Photocatalytic hydrogen evolution

The photocatalytic hydrogen evolution activities of different samples were tested by using a photocatalytic activity evaluation system (Labsolar-III(AG), Perfectlight, Beijing). The light source was a 300 W Xe lamp including an AM 1.5 G filter. The Xe lamp was placed 10 cm away from the reactor. The focused intensity (I) on the reactor was adjusted to 100 mWcm−2. Various photocatalysts with the same quality were directly dispersed into 100 ml of the 10% (v/v) triethanolamine mixture solution. Before irradiation, the whole system was sealed and vacuumed by a mechanical pump to eliminate any gas impurities. Then, the produced hydrogen was extracted every 1 hour with an on-line gas chromatograph (9790 II, Fuli, Zhejiang) equipped with a TCD detector and Ar gas carrier. The generated amount of hydrogen was evaluated according to the fitted standard curve. During the photocatalytic process, the fluid cooling water was used to guarantee the reactant solution at room temperature.

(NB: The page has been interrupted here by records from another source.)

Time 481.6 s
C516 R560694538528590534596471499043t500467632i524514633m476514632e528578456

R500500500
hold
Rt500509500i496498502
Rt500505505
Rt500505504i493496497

Electric near-field simulation details

The electromagnetic simulation is performed using a Finite-Element Method (FEM). In addition, the refractive index of water is set to be dispersive. All the physical domains are surrounded by perfectly matched layers to absorb all the outgoing waves, thus minimizing any reflection. Plane waves are used as excitation sources in all simulations along the Z axis. For better clarification, the intensity of electrical field distribution is visualized in a square scale.

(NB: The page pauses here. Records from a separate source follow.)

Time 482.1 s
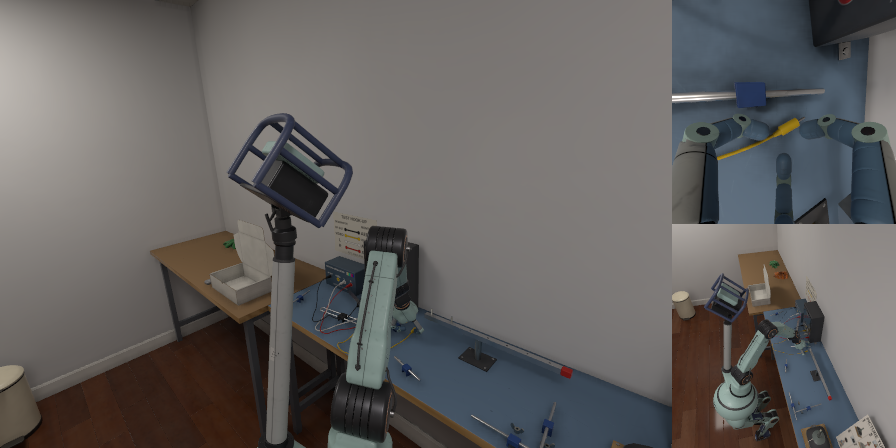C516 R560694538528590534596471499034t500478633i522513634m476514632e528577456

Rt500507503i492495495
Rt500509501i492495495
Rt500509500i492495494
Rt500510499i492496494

Maxwell’s equations are rigorously solved by three-dimensional finite-element method. The incident, internal, and scattered electromagnetic fields of nanosheet can be described by introducing a series of cuboid harmonics. The absorption coefficient of the light wave is related to the polarization, wavelength, and incident angle of the light. According to the Fresnel formula, the relationship between the absorption coefficient of the medium for TE polarization (s wave) and TM polarization (p wave) and the wavelength and incident angle can be calculated separately.

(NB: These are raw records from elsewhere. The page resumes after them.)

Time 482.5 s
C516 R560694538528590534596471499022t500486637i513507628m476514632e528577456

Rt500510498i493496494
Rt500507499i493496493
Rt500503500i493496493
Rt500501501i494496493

$$R_{\mathrm s} = \frac{{\sin ^2\left( {\theta _1 - \theta _2} \right)}}{{\sin ^2\left( {\theta _1 + \theta _2} \right)}},$$
$$T_{\mathrm s} = \frac{{n_2\cos \theta _2}}{{n_1\cos \theta _1}} \cdot \frac{{4\sin ^2\theta _2\cos ^2\theta _1}}{{\sin ^2\left( {\theta _1 + \theta _2} \right)}},$$
$$R_{\mathrm p} = \frac{{\tan ^2\left( {\theta _1 - \theta _2} \right)}}{{\tan ^2\left( {\theta _1 + \theta _2} \right)}},$$
$$T_{\mathrm p} = \frac{{n_2\cos \theta _2}}{{n_1\cos \theta _1}} \cdot \frac{{4\sin ^2\theta _2\cos ^2\theta _1}}{{\sin ^2\left( {\theta _1 + \theta _2} \right)\cos ^2\left( {\theta _1 - \theta _2} \right)}}.$$

Rs, Ts, Rp, and Tp are, respectively, the reflection and transmission coefficients of s wave and p wave. n1 and n2 are the refractive index of the incident and outgoing regions. θ1 and θ2, the incident angle and refraction angle satisfy the law of refraction.

Theoretical calculation

The calculations are performed by using plane-wave basis Vienna ab inito simulation package code with generalized gradient approximation32. The cutoff energy for expanding Kohn-Sham wave functions is chosen to be 460 eV and the vacumm space of 20 Å is used to avoid the interaction between periodical images, respectively. The Monkhorst-Pack k-points grid is 8 × 8 × 1 and all forces on the free ions is 0.03 eV/Å, which have been tested to be well converged. The state-of-the-art hybrid functional calculations based on the Heyd-Scuseria-Ernzerhof (HSE06) functional have been adopted to calculate the spin polarization and half-metallicity in a primitive carbon nitride unit cell. The activation energies are calcuated using the climbing nudged elastic band method33. Electromagnetic simulations are obtained by a FEM.

Data availability

The data that support the findings of this study are available from the corresponding authors on request.